It has been a tumultuous few months for the University of Maine men’s basketball team, which experienced an unexpected exodus of players since the end of the 2015-2016 season.
Granted, there have been some hard times for coach Bob Walsh’s Black Bears. They went 8-22 last season after posting a program-worst 3-27 mark during 2014-2015.
Last winter, UMaine demonstrated progress, but clearly was still in the middle of a rebuild with numerous underclassmen playing significant roles.
Walsh has proven himself a taskmaster, forcing his players to dig deep and give more while expecting relentless effort can result in a dramatic upturn in success. No question, he’s tough.
Still, by all accounts the players like and respect Walsh. Most of them received considerable playing time under his hard-pressing, fast-tempo system.
Yet five players he and his staff recruited in the last two years have bolted.
There seemed to be two schools of thought for the departures — and I’m paraphrasing.
First, “if I’m good at UMaine, what’s to stop me from taking my game up a notch, especially if I can do so at a school that already has a winning tradition.”
The other was more personal. “I’m not a huge fan of Orono and our team is struggling, so maybe I can play somewhere else, preferably closer to home, and win more.”
The transfers started in March with Issac Vann, whose outstanding play as a freshman convinced him, and others around him, that he could compete at a higher level.
He wound up committing to Virginia Commonwealth of the Atlantic 10 Conference, evidence that perhaps he really is capable of bigger and better things.
Unfortunately for Walsh, that instant upgrade might have got other Black Bears thinking about whether they could pursue playing somewhere with perhaps more allure than the America East Conference.
Next came freshman guard Levar Harewood, then sophomore guard Kevin Little and freshman forward Devine Eke. Freshman walk-on Walter King, who had left school in December, also made his departure permanent.
The fact that Vann landed at an A-10 school is impressive. He demonstrated the ability to be a difference-maker at UMaine, although his impact at VCU may not be quite as great.
Little also pulled off quite a coup for a “gunner” who has never seen a shot that isn’t worth taking. The offensive-minded guard is headed west, where he will play at Colorado State.
I’m going to go out on a limb and say the Rams, who compete in the Mountain West Conference, aren’t going to give Little the kind of free rein he had at UMaine.
Nonetheless, it is a decidedly stiffer challenge for him at that level of Division I.
Eke, a skinny post player who showed some promise with his energy as a defender and rebounder, took what might be considered a more lateral step.
He is headed to Rider of the Metro Atlantic Athletic Conference, which went 13-20 last season. However, the New Jersey native will be only 35 miles from home playing for the Broncs.

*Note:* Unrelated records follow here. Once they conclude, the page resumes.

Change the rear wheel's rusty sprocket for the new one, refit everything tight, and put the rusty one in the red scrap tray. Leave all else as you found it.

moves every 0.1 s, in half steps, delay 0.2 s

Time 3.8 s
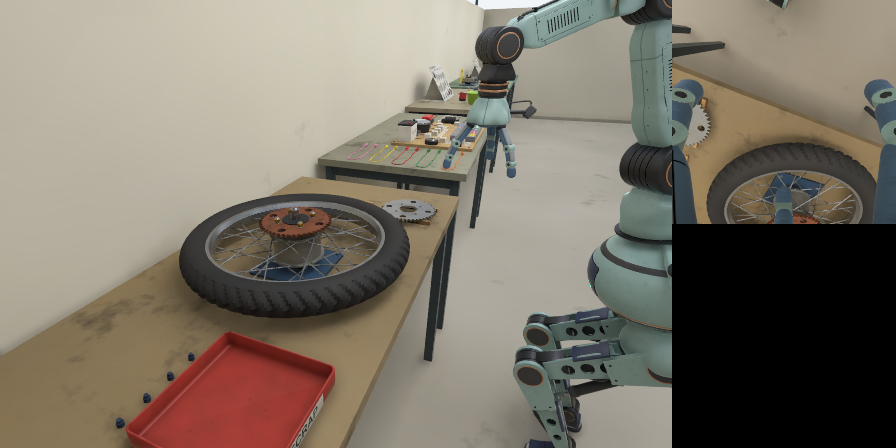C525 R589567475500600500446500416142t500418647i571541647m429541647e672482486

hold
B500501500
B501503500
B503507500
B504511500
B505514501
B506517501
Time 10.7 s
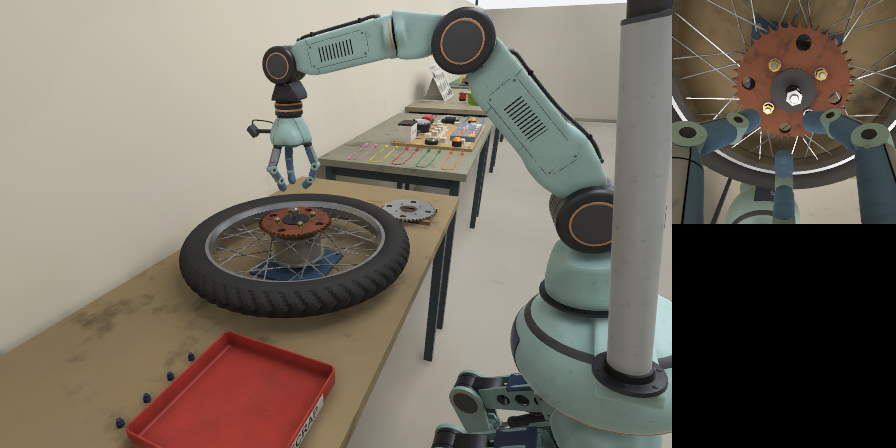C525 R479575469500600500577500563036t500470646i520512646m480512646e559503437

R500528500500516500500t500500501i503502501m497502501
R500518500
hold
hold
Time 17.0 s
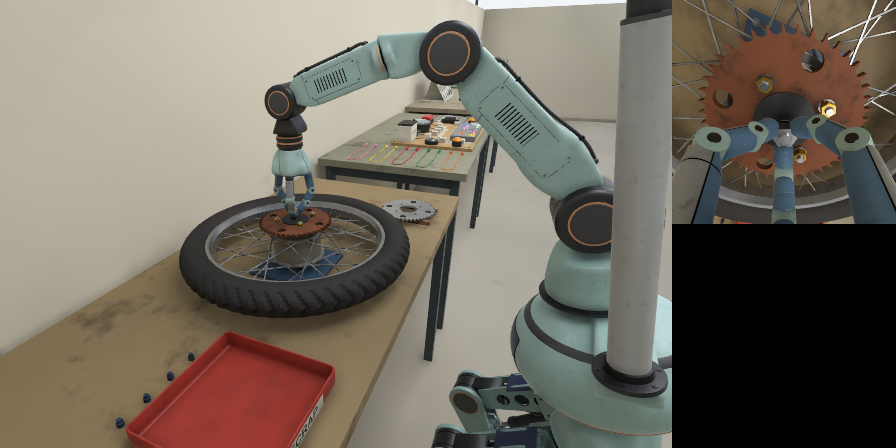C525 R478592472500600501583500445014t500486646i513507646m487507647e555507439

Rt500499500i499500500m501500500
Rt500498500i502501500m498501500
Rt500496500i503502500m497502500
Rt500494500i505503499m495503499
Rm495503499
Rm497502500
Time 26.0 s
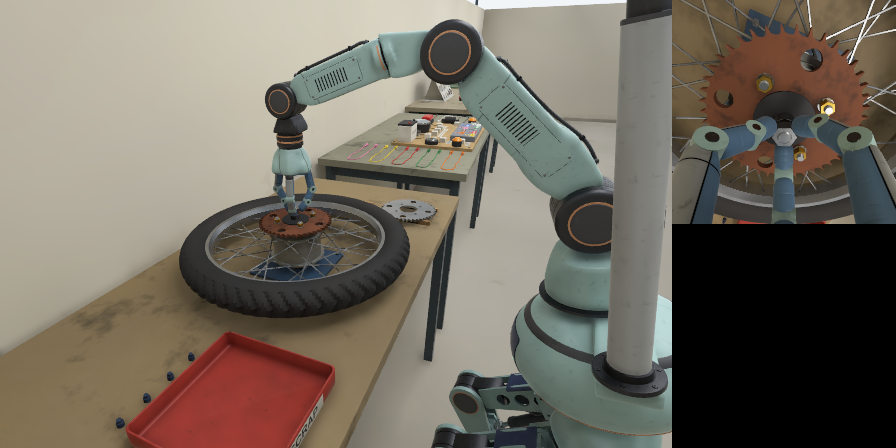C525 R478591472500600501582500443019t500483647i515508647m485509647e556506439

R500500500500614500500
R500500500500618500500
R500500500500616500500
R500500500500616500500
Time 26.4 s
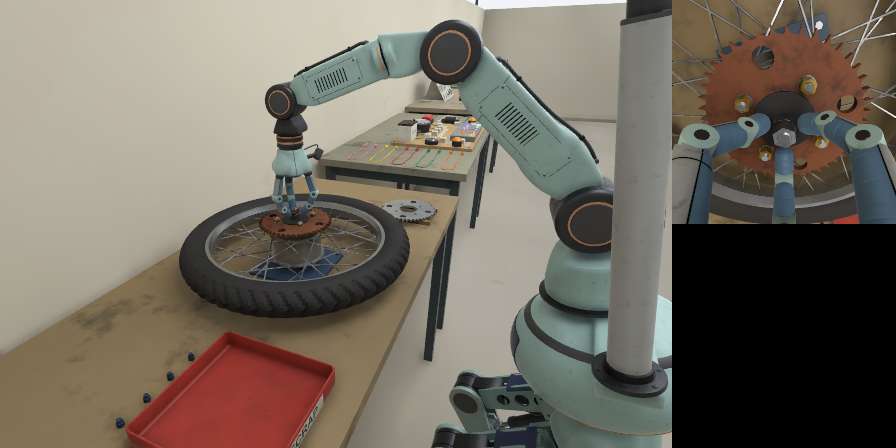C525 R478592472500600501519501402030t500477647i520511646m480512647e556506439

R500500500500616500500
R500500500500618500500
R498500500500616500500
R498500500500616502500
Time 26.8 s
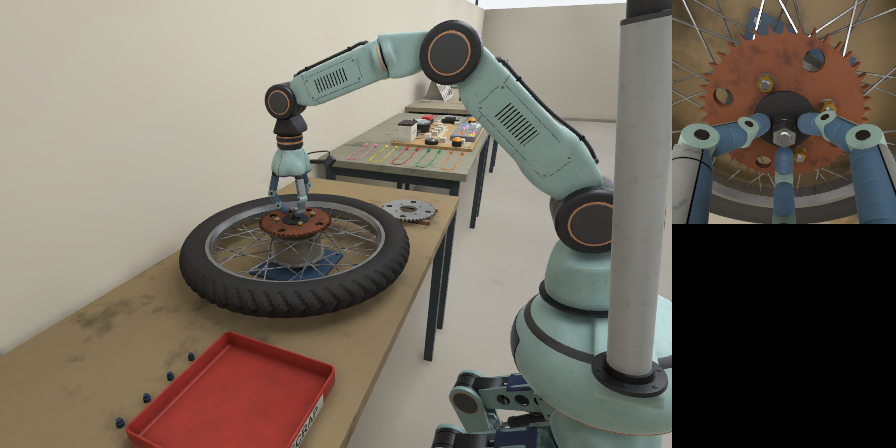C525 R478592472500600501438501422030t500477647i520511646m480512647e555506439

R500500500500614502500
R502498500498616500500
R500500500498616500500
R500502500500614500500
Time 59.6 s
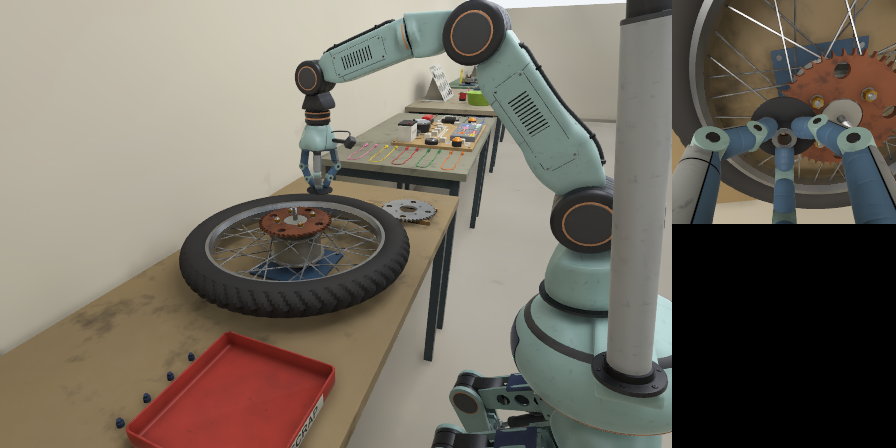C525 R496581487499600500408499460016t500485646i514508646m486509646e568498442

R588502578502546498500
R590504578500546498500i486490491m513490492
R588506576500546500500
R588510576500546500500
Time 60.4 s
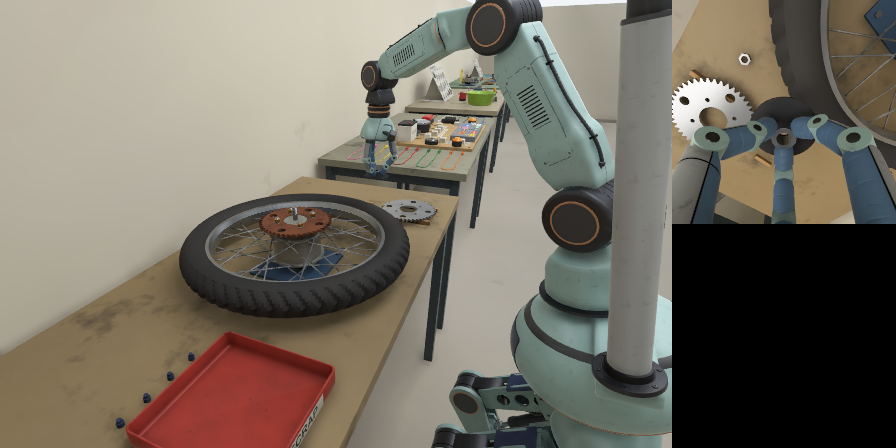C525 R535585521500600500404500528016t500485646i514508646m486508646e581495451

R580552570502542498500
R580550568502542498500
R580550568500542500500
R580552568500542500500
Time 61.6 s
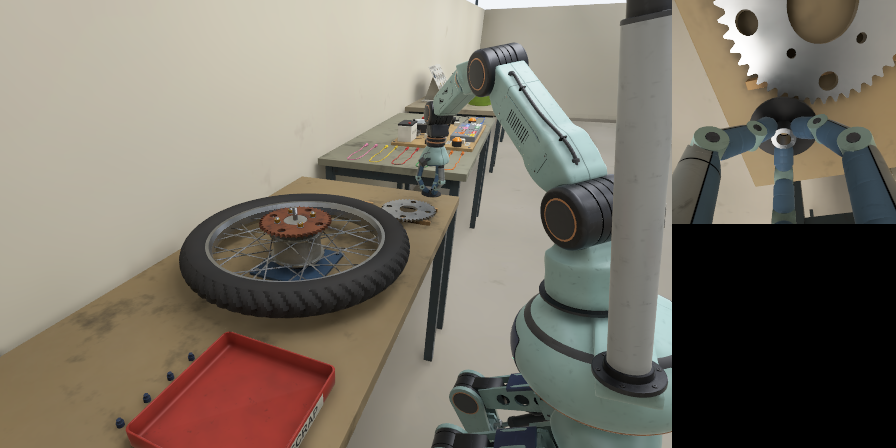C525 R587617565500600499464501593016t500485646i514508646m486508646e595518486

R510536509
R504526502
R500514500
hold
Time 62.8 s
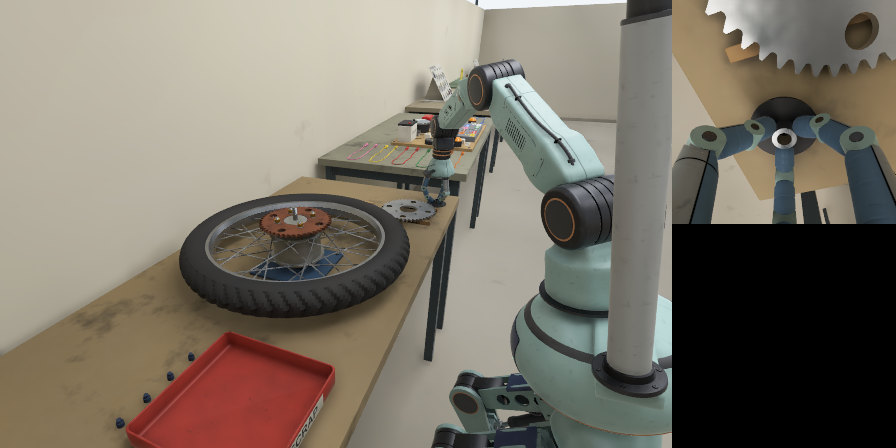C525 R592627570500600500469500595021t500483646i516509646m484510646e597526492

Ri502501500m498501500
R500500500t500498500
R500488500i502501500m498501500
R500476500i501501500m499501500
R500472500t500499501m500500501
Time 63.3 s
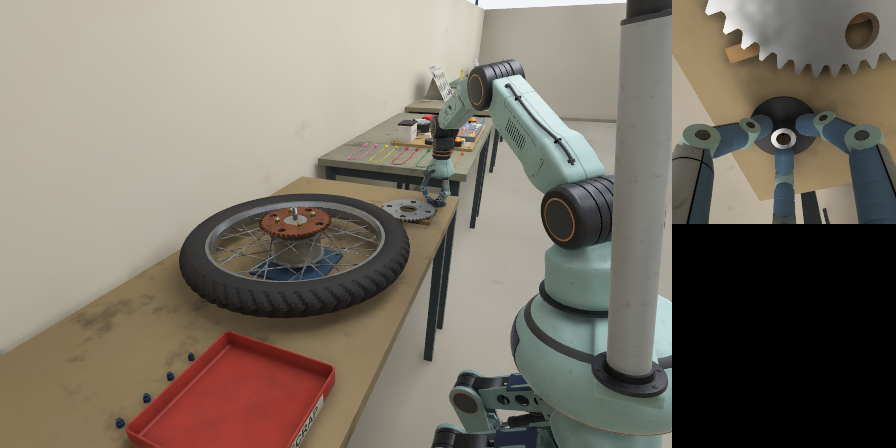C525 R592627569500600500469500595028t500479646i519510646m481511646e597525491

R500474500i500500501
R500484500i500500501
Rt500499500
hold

Harewood, who showed some good flashes with the Black Bears but wound up as a solid backup guard, is taking a step “back” to eventually move forward. He is transferring to Cloud County Community College in Kansas for the next phase of his education/career.
King, whom Walsh indicated left UMaine to take care of a personal situation, has resurfaced with a Division II program, the New York Institute of Technology. It is located in his home state.
The unfortunate aspect of the whole transfer situation is, Walsh and his staff brought in some good recruits. But they wound up having them for only one or two seasons.
In particular, the moves of Vann and Little speak to the caliber of the players. Others like Eke and Harewood, and even King, are guys who need some seasoning before they’re going to have a significant impact at the Division I level.
With the NCAA’s transfer rules as liberal as they are, there are no guarantees about how long a player is going to stay at UMaine — or any school. Outstanding performance is likely to generate interest from above the mid-major level.
There is no way to stop that trend completely as egos often will trump the educational experience and relationships with teammates and coaches.
The best way for UMaine to nip transfers in the bud is to win and win often. Success cements the bonds of camaraderie and friendship.
This year’s defectors have disrupted that process for the Black Bears, but have also steeled the resolve of those who remain.
This story was corrected to reflect that the New York Institute of Technology sponsors a Division II basketball program.